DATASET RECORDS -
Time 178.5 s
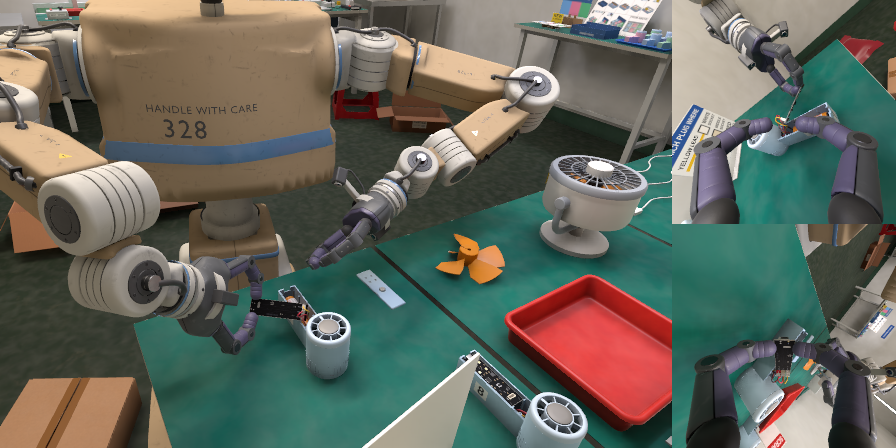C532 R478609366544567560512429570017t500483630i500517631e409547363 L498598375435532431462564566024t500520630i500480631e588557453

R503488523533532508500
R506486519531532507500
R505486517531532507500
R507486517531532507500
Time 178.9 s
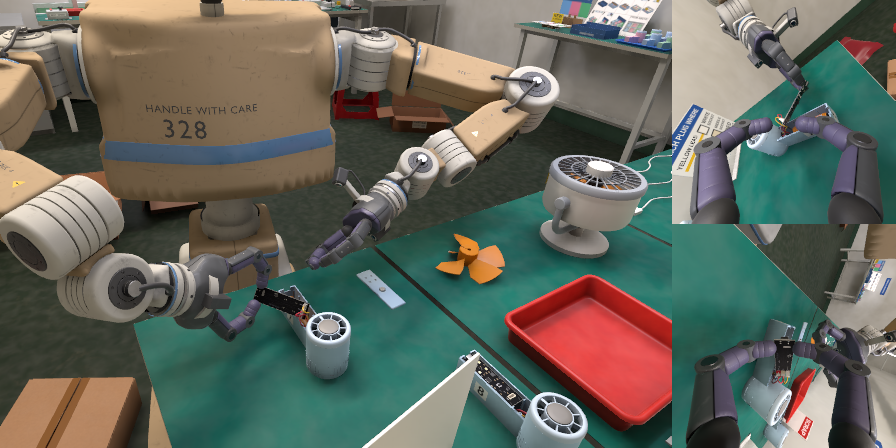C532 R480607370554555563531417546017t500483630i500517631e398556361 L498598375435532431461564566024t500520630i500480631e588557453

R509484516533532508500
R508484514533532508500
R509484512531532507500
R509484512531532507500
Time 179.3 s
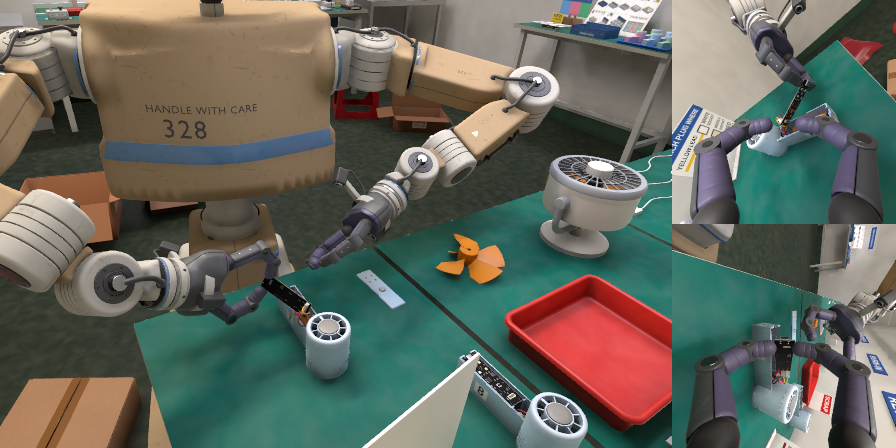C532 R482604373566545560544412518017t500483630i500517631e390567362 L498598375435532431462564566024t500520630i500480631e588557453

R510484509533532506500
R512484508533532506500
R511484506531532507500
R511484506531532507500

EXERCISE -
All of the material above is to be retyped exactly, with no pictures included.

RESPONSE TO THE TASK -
Time 178.5 s
C532 R478609366544567560512429570017t500483630i500517631e409547363 L498598375435532431462564566024t500520630i500480631e588557453

R503488523533532508500
R506486519531532507500
R505486517531532507500
R507486517531532507500
Time 178.9 s
C532 R480607370554555563531417546017t500483630i500517631e398556361 L498598375435532431461564566024t500520630i500480631e588557453

R509484516533532508500
R508484514533532508500
R509484512531532507500
R509484512531532507500
Time 179.3 s
C532 R482604373566545560544412518017t500483630i500517631e390567362 L498598375435532431462564566024t500520630i500480631e588557453

R510484509533532506500
R512484508533532506500
R511484506531532507500
R511484506531532507500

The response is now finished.